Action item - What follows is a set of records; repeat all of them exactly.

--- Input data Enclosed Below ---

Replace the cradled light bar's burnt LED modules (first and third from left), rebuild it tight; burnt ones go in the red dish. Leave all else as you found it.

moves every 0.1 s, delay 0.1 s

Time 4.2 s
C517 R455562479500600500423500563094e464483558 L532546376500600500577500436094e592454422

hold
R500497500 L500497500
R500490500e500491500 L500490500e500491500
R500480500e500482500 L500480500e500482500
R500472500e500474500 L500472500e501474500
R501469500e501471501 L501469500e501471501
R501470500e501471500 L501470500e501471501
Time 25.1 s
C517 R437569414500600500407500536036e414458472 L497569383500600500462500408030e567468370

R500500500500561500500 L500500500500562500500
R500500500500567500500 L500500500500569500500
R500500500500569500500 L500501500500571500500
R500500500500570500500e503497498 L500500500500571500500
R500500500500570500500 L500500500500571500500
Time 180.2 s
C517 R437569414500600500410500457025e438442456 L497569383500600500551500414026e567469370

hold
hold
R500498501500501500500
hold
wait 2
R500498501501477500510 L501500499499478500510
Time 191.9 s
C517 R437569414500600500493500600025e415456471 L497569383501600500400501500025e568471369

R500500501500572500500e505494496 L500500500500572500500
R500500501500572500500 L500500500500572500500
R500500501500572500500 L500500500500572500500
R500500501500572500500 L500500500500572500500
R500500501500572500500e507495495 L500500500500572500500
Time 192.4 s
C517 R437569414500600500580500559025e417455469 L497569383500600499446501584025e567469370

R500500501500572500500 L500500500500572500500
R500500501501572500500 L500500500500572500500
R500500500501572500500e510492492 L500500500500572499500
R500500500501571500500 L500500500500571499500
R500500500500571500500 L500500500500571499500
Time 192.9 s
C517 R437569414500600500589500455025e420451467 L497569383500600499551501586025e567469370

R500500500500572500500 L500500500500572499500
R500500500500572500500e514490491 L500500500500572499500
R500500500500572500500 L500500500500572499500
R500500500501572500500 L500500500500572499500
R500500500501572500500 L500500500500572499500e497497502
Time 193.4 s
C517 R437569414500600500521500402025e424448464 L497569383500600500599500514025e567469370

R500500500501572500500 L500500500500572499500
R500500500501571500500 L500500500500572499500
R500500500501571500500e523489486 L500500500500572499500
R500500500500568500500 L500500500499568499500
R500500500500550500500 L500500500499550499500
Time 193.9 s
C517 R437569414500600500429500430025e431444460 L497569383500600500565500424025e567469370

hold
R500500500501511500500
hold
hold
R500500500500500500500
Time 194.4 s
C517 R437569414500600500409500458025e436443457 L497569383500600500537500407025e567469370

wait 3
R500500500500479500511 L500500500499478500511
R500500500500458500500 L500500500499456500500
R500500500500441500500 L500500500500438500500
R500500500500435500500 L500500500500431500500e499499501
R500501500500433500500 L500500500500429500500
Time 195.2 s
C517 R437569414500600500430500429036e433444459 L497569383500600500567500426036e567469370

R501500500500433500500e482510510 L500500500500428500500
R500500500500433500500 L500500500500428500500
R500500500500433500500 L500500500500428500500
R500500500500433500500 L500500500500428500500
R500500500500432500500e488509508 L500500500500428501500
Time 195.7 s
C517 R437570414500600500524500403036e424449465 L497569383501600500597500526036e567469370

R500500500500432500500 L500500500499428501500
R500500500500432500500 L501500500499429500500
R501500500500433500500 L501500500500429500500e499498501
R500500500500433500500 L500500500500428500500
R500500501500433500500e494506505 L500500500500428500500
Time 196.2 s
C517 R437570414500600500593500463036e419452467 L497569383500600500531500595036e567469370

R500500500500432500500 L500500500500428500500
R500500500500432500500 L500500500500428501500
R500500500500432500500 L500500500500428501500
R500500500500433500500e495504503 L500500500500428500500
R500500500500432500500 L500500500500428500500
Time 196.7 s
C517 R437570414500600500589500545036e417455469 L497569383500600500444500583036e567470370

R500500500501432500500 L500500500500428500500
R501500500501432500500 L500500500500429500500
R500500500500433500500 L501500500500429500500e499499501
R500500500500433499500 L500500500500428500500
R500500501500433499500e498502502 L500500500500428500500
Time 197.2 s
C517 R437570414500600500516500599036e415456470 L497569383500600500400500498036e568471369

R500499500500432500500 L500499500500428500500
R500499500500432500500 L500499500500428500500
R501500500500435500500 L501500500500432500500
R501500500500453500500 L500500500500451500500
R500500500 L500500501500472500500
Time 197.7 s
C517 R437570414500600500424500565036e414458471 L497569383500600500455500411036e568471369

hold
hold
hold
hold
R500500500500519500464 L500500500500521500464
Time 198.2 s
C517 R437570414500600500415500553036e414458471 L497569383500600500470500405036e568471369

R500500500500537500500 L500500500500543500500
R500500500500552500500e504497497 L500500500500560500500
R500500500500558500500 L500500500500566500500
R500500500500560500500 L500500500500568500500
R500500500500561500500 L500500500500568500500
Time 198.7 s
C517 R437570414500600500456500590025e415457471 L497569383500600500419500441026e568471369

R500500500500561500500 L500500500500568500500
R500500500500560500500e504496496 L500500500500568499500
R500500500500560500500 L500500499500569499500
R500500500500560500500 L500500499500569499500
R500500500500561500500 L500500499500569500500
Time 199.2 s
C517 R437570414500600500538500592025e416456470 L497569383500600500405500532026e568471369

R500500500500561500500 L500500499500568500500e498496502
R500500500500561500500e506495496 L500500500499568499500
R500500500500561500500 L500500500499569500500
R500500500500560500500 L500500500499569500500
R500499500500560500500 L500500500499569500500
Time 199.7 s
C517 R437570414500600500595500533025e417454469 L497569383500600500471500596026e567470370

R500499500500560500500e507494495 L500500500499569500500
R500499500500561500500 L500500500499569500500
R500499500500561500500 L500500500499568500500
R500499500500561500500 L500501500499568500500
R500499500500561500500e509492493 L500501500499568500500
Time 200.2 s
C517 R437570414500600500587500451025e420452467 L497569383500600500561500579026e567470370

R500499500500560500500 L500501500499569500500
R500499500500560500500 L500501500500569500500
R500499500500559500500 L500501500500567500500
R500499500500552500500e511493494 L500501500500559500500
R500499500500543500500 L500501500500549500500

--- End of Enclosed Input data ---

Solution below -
Replace the cradled light bar's burnt LED modules (first and third from left), rebuild it tight; burnt ones go in the red dish. Leave all else as you found it.

moves every 0.1 s, delay 0.1 s

Time 4.2 s
C517 R455562479500600500423500563094e464483558 L532546376500600500577500436094e592454422

hold
R500497500 L500497500
R500490500e500491500 L500490500e500491500
R500480500e500482500 L500480500e500482500
R500472500e500474500 L500472500e501474500
R501469500e501471501 L501469500e501471501
R501470500e501471500 L501470500e501471501
Time 25.1 s
C517 R437569414500600500407500536036e414458472 L497569383500600500462500408030e567468370

R500500500500561500500 L500500500500562500500
R500500500500567500500 L500500500500569500500
R500500500500569500500 L500501500500571500500
R500500500500570500500e503497498 L500500500500571500500
R500500500500570500500 L500500500500571500500
Time 180.2 s
C517 R437569414500600500410500457025e438442456 L497569383500600500551500414026e567469370

hold
hold
R500498501500501500500
hold
wait 2
R500498501501477500510 L501500499499478500510
Time 191.9 s
C517 R437569414500600500493500600025e415456471 L497569383501600500400501500025e568471369

R500500501500572500500e505494496 L500500500500572500500
R500500501500572500500 L500500500500572500500
R500500501500572500500 L500500500500572500500
R500500501500572500500 L500500500500572500500
R500500501500572500500e507495495 L500500500500572500500
Time 192.4 s
C517 R437569414500600500580500559025e417455469 L497569383500600499446501584025e567469370

R500500501500572500500 L500500500500572500500
R500500501501572500500 L500500500500572500500
R500500500501572500500e510492492 L500500500500572499500
R500500500501571500500 L500500500500571499500
R500500500500571500500 L500500500500571499500
Time 192.9 s
C517 R437569414500600500589500455025e420451467 L497569383500600499551501586025e567469370

R500500500500572500500 L500500500500572499500
R500500500500572500500e514490491 L500500500500572499500
R500500500500572500500 L500500500500572499500
R500500500501572500500 L500500500500572499500
R500500500501572500500 L500500500500572499500e497497502
Time 193.4 s
C517 R437569414500600500521500402025e424448464 L497569383500600500599500514025e567469370

R500500500501572500500 L500500500500572499500
R500500500501571500500 L500500500500572499500
R500500500501571500500e523489486 L500500500500572499500
R500500500500568500500 L500500500499568499500
R500500500500550500500 L500500500499550499500
Time 193.9 s
C517 R437569414500600500429500430025e431444460 L497569383500600500565500424025e567469370

hold
R500500500501511500500
hold
hold
R500500500500500500500
Time 194.4 s
C517 R437569414500600500409500458025e436443457 L497569383500600500537500407025e567469370

wait 3
R500500500500479500511 L500500500499478500511
R500500500500458500500 L500500500499456500500
R500500500500441500500 L500500500500438500500
R500500500500435500500 L500500500500431500500e499499501
R500501500500433500500 L500500500500429500500
Time 195.2 s
C517 R437569414500600500430500429036e433444459 L497569383500600500567500426036e567469370

R501500500500433500500e482510510 L500500500500428500500
R500500500500433500500 L500500500500428500500
R500500500500433500500 L500500500500428500500
R500500500500433500500 L500500500500428500500
R500500500500432500500e488509508 L500500500500428501500
Time 195.7 s
C517 R437570414500600500524500403036e424449465 L497569383501600500597500526036e567469370

R500500500500432500500 L500500500499428501500
R500500500500432500500 L501500500499429500500
R501500500500433500500 L501500500500429500500e499498501
R500500500500433500500 L500500500500428500500
R500500501500433500500e494506505 L500500500500428500500
Time 196.2 s
C517 R437570414500600500593500463036e419452467 L497569383500600500531500595036e567469370

R500500500500432500500 L500500500500428500500
R500500500500432500500 L500500500500428501500
R500500500500432500500 L500500500500428501500
R500500500500433500500e495504503 L500500500500428500500
R500500500500432500500 L500500500500428500500
Time 196.7 s
C517 R437570414500600500589500545036e417455469 L497569383500600500444500583036e567470370

R500500500501432500500 L500500500500428500500
R501500500501432500500 L500500500500429500500
R500500500500433500500 L501500500500429500500e499499501
R500500500500433499500 L500500500500428500500
R500500501500433499500e498502502 L500500500500428500500
Time 197.2 s
C517 R437570414500600500516500599036e415456470 L497569383500600500400500498036e568471369

R500499500500432500500 L500499500500428500500
R500499500500432500500 L500499500500428500500
R501500500500435500500 L501500500500432500500
R501500500500453500500 L500500500500451500500
R500500500 L500500501500472500500
Time 197.7 s
C517 R437570414500600500424500565036e414458471 L497569383500600500455500411036e568471369

hold
hold
hold
hold
R500500500500519500464 L500500500500521500464
Time 198.2 s
C517 R437570414500600500415500553036e414458471 L497569383500600500470500405036e568471369

R500500500500537500500 L500500500500543500500
R500500500500552500500e504497497 L500500500500560500500
R500500500500558500500 L500500500500566500500
R500500500500560500500 L500500500500568500500
R500500500500561500500 L500500500500568500500
Time 198.7 s
C517 R437570414500600500456500590025e415457471 L497569383500600500419500441026e568471369

R500500500500561500500 L500500500500568500500
R500500500500560500500e504496496 L500500500500568499500
R500500500500560500500 L500500499500569499500
R500500500500560500500 L500500499500569499500
R500500500500561500500 L500500499500569500500
Time 199.2 s
C517 R437570414500600500538500592025e416456470 L497569383500600500405500532026e568471369

R500500500500561500500 L500500499500568500500e498496502
R500500500500561500500e506495496 L500500500499568499500
R500500500500561500500 L500500500499569500500
R500500500500560500500 L500500500499569500500
R500499500500560500500 L500500500499569500500
Time 199.7 s
C517 R437570414500600500595500533025e417454469 L497569383500600500471500596026e567470370

R500499500500560500500e507494495 L500500500499569500500
R500499500500561500500 L500500500499569500500
R500499500500561500500 L500500500499568500500
R500499500500561500500 L500501500499568500500
R500499500500561500500e509492493 L500501500499568500500
Time 200.2 s
C517 R437570414500600500587500451025e420452467 L497569383500600500561500579026e567470370

R500499500500560500500 L500501500499569500500
R500499500500560500500 L500501500500569500500
R500499500500559500500 L500501500500567500500
R500499500500552500500e511493494 L500501500500559500500
R500499500500543500500 L500501500500549500500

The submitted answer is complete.